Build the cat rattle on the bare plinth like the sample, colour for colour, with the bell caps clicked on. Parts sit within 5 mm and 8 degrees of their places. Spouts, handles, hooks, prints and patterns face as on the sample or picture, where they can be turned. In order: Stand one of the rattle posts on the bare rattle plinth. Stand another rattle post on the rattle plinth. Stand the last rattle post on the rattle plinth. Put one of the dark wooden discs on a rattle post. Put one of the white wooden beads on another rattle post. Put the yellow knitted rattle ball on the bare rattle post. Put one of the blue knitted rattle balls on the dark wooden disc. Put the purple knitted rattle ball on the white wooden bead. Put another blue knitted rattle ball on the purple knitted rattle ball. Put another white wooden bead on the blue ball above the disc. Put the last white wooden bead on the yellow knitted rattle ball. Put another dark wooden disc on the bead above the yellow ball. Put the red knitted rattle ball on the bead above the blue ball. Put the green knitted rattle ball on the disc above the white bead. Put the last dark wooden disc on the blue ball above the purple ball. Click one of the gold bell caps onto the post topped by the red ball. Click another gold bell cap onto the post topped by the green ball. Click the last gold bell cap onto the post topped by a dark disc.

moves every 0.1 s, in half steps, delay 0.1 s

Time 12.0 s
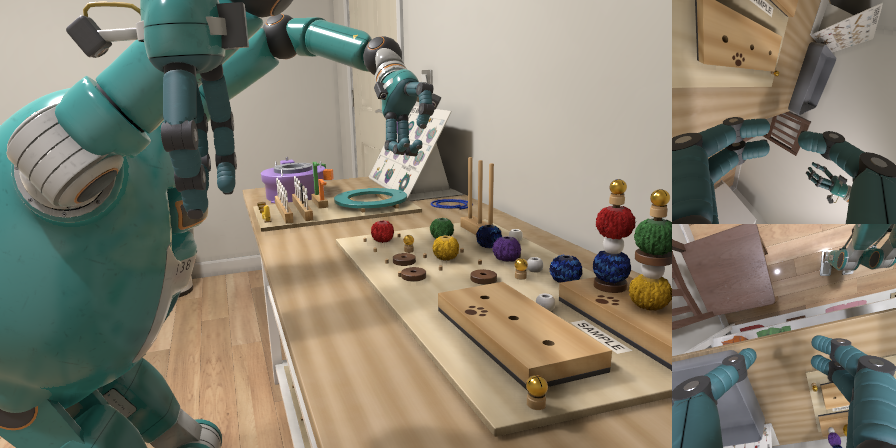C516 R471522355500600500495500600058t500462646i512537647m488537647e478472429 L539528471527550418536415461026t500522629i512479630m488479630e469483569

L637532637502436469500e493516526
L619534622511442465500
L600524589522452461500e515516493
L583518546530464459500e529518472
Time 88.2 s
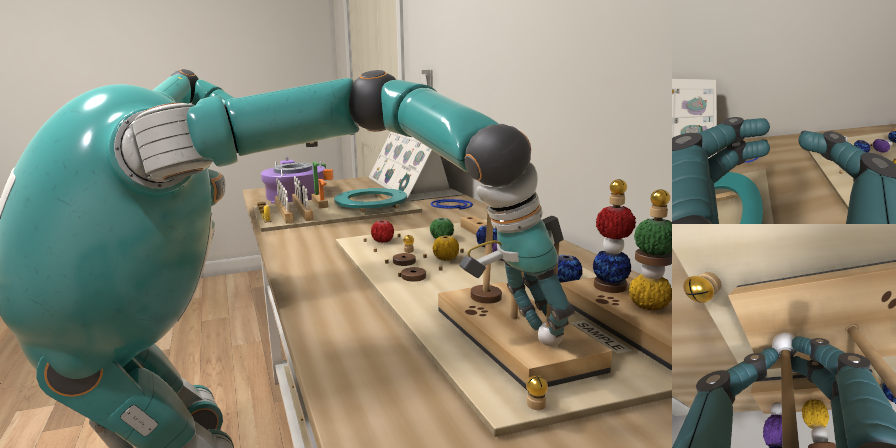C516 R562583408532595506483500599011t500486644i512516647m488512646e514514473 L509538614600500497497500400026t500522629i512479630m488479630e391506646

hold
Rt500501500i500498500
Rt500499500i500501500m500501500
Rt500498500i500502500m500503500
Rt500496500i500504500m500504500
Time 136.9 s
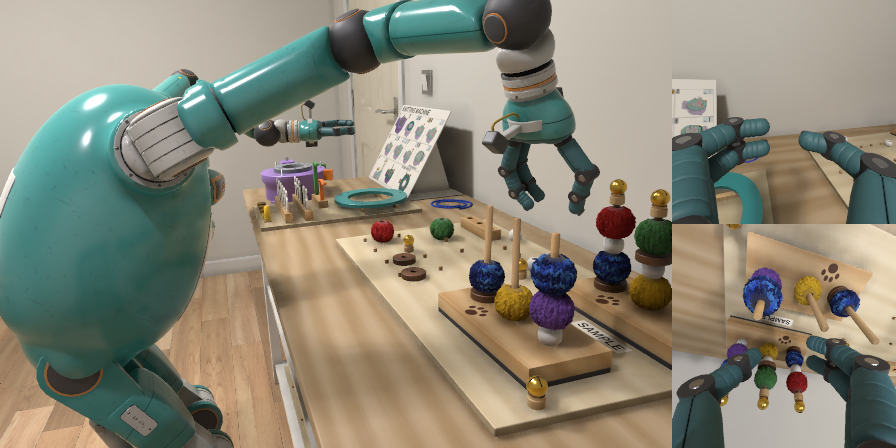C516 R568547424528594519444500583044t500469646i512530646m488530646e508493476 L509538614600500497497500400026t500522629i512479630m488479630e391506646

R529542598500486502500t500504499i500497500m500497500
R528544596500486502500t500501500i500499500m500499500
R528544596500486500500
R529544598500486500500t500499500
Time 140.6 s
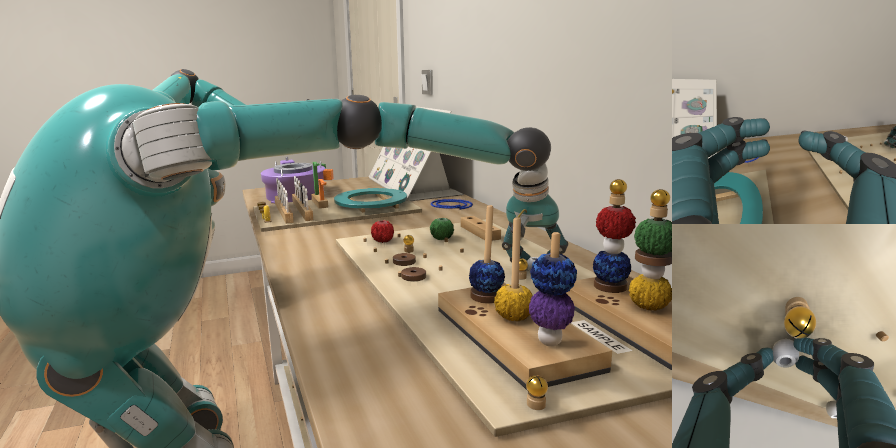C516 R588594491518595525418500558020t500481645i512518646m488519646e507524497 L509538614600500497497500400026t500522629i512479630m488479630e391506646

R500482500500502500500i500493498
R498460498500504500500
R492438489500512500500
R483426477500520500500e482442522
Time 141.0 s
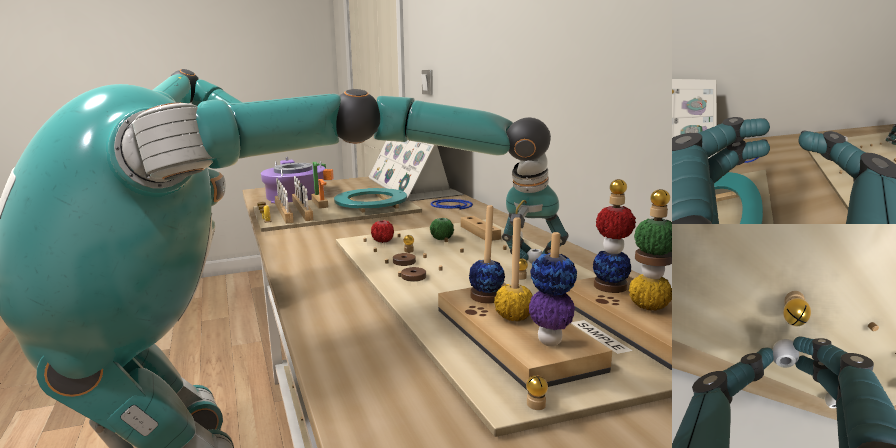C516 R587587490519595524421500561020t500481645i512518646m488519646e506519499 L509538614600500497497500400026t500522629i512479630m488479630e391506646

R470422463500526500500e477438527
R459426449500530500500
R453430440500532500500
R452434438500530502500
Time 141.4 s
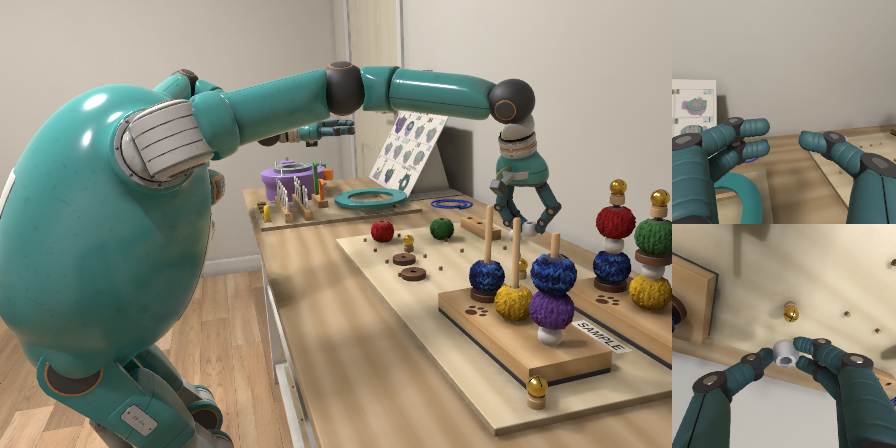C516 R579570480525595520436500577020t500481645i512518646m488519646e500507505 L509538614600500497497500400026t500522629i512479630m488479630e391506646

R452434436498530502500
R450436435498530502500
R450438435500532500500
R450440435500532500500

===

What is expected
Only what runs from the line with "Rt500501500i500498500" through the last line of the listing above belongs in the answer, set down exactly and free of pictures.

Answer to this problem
Rt500501500i500498500
Rt500499500i500501500m500501500
Rt500498500i500502500m500503500
Rt500496500i500504500m500504500
Time 136.9 s
C516 R568547424528594519444500583044t500469646i512530646m488530646e508493476 L509538614600500497497500400026t500522629i512479630m488479630e391506646

R529542598500486502500t500504499i500497500m500497500
R528544596500486502500t500501500i500499500m500499500
R528544596500486500500
R529544598500486500500t500499500
Time 140.6 s
C516 R588594491518595525418500558020t500481645i512518646m488519646e507524497 L509538614600500497497500400026t500522629i512479630m488479630e391506646

R500482500500502500500i500493498
R498460498500504500500
R492438489500512500500
R483426477500520500500e482442522
Time 141.0 s
C516 R587587490519595524421500561020t500481645i512518646m488519646e506519499 L509538614600500497497500400026t500522629i512479630m488479630e391506646

R470422463500526500500e477438527
R459426449500530500500
R453430440500532500500
R452434438500530502500
Time 141.4 s
C516 R579570480525595520436500577020t500481645i512518646m488519646e500507505 L509538614600500497497500400026t500522629i512479630m488479630e391506646

R452434436498530502500
R450436435498530502500
R450438435500532500500
R450440435500532500500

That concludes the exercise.